3.3. Inhibition Performance
By using the weight loss method, we measured and calculated the corrosion rate and the corrosion inhibition rate of A3 steel affected by synthetic products with different concentration under 25°C. In the experiment, we observed that surface of the blank steel was attached with large quantities of air bladders, when there are bubbles escaping from time to time and causing the surface of steel to turn into black.
While the surface was bright after some quantity addition of synthetic products solution, only with few cloud points emerged, the data of the corrosion rate and the corrosion inhibition rate are listed in Table 1.
The corrosion rate and corrosion inhibition of the product.

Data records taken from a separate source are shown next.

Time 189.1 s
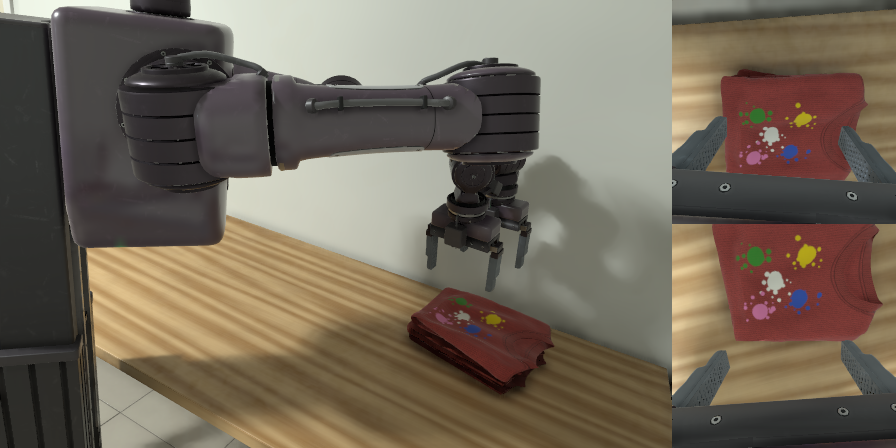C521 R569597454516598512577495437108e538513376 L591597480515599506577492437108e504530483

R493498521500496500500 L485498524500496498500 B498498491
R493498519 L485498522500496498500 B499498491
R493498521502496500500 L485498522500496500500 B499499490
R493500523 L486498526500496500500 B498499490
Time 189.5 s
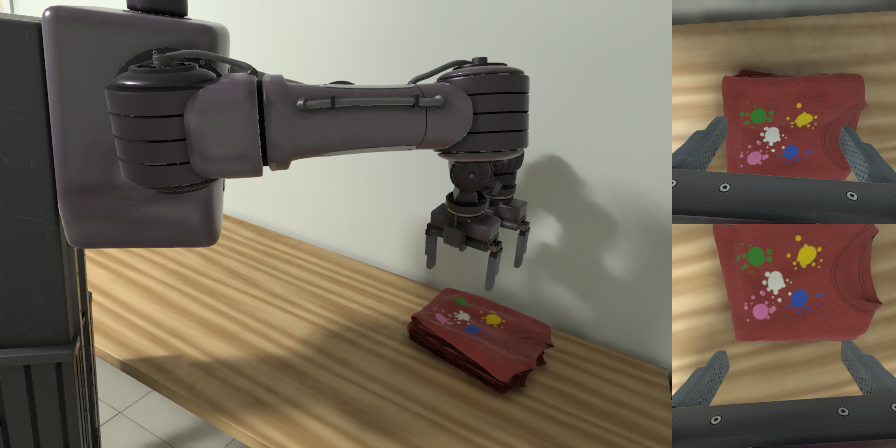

As shown in Table 1, when the concentration is at low level, the rate of corrosion inhibition is low as well. While the concentration of the synthetic product goes up, the corrosion rate goes down gradually but the corrosion inhibition rate goes up. When the concentration of TPAC is 0.70 m mol/L, the corrosion inhibition rate reaches 95.21%, which means that the synthetic product has a good performance in corrosion inhibition. Then, the corrosion inhibition rate tends to stabilize. The reason is that hydrophilic groups of the alcohol ether quaternary ammonium surfactants are attached to the surface of the steel through either physical attachment or chemistry attachment in the acidic medium. While the hydrophobic groups stay away from the metal surface and directionally arranged, which means there is a hydrophobic protective film on the metal surface. The protective film prevents water molecules from penetrating into metal surface. Moreover, the metal ions are restricted diffusion in the aqueous solution. It also prevents other corrosive media immersion. When the concentration is rather low, surfactants have a low coverage rate on the surface of metal, so the corrosion inhibition rate is lower. As the concentration goes up, surfactants have a higher coverage rate on the surface of metal. The adsorbed surfactants are gradually increasing. The structure of hydrophobic groups turns into vertical state from bending form. This change makes the protective film denser which enhances the rate of corrosion inhibition [9].
4. Conclusion
TPAC was synthesized by using tetradecyl alcohol, triethylamine, epichlorohydrin, and so on as raw materials. The surface properties of product were studied, such as critical micelle concentration and surface tension. The product shows good surface activity. The corrosion inhibition performance of product to A3 carbon steel was studied in acidic medium. Given the conditions of acidic medium, the immersion lasted for 72 h, under 25°C, and the concentration of product is 0.70 m mol/L; the corrosion inhibition rate is 95.21% over A3 steel. The result showed that TPAC has good capacity in inhibiting corrosion.
Conflict of Interests
The authors declare that there is no conflict of interests regarding the publication of this paper.